Kinase activity is regulated by phosphorylation events first characterized in classic papers from University of Michigan investigators and by interactions with regulatory proteins studied at University College London. Post-translational modifications including ubiquitination, methylation, and acetylation affect kinases in contexts examined by researchers at Fred Hutchinson Cancer Research Center and Vanderbilt University Medical Center. Regulatory complexes such as cyclins and chaperones were defined in work from McGill University and University of Toronto, with feedback loops modeled by groups at Princeton University and University of California, Berkeley.

Roles in disease and therapeutic targeting

Aberrant kinase signaling is central to diseases like chronic myeloid leukemia where the BCR-ABL fusion was identified in studies linked to Harvard Medical School and clinical development of inhibitors at Novartis led to targeted therapies. Oncology programs at Memorial Sloan Kettering Cancer Center and MD Anderson Cancer Center advanced inhibitors for EGFR and BRAF characterized in trials coordinated by the Food and Drug Administration. Kinase dysfunction also contributes to neurodegenerative disorders researched at University College London Hospitals and metabolic diseases investigated by teams at University of Cambridge. Drug discovery efforts and high-profile approvals have involved corporations and agencies including GlaxoSmithKline, Roche, and regulatory review at the European Medicines Agency.

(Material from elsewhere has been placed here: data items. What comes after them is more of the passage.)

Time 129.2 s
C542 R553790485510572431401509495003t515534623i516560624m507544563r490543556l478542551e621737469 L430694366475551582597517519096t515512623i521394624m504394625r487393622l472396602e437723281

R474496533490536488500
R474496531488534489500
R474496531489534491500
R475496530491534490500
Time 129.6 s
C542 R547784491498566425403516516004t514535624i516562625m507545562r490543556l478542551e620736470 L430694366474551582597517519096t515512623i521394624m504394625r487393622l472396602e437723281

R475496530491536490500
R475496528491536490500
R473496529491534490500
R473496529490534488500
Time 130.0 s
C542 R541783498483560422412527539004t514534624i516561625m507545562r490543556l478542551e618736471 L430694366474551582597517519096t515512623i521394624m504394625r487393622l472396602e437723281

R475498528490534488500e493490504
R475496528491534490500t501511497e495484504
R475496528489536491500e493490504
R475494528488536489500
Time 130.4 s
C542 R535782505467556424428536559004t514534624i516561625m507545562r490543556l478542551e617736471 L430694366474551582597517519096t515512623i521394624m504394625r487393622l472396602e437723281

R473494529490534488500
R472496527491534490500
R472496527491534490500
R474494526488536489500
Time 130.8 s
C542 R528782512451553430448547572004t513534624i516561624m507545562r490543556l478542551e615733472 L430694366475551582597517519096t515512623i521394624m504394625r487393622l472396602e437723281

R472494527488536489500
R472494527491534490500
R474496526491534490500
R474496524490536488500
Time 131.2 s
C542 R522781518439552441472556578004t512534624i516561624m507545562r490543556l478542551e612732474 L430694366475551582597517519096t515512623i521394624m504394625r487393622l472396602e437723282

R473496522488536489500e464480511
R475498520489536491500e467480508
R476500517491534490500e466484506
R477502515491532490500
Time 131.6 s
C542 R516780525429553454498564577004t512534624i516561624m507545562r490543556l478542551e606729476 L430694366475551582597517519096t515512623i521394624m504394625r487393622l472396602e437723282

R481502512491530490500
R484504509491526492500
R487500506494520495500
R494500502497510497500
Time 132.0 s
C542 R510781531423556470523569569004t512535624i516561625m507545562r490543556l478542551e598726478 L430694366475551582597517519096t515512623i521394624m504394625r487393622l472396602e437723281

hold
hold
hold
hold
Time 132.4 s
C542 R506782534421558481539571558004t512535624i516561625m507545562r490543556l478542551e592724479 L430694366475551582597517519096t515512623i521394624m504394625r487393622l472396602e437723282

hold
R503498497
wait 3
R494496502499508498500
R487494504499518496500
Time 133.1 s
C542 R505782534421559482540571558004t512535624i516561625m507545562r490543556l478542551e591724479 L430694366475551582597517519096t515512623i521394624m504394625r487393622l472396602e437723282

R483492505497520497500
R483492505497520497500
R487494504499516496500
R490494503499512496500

Experimental methods and research tools

Techniques for kinase study include crystallography implemented at facilities like the Diamond Light Source and synchrotron centers at Argonne National Laboratory, mass spectrometry platforms developed at Thermo Fisher Scientific, and high-throughput screening performed at cores within the Broad Institute. Genetic tools such as CRISPR workflows originating from labs at the University of California, Berkeley and RNAi libraries produced by groups at Harvard University enable functional dissection. Bioinformatics resources curated by the European Molecular Biology Laboratory and the National Center for Biotechnology Information provide sequence and interaction datasets, while chemical biology probes have been distributed by partnerships involving Wellcome Trust and industry collaborators such as AstraZeneca.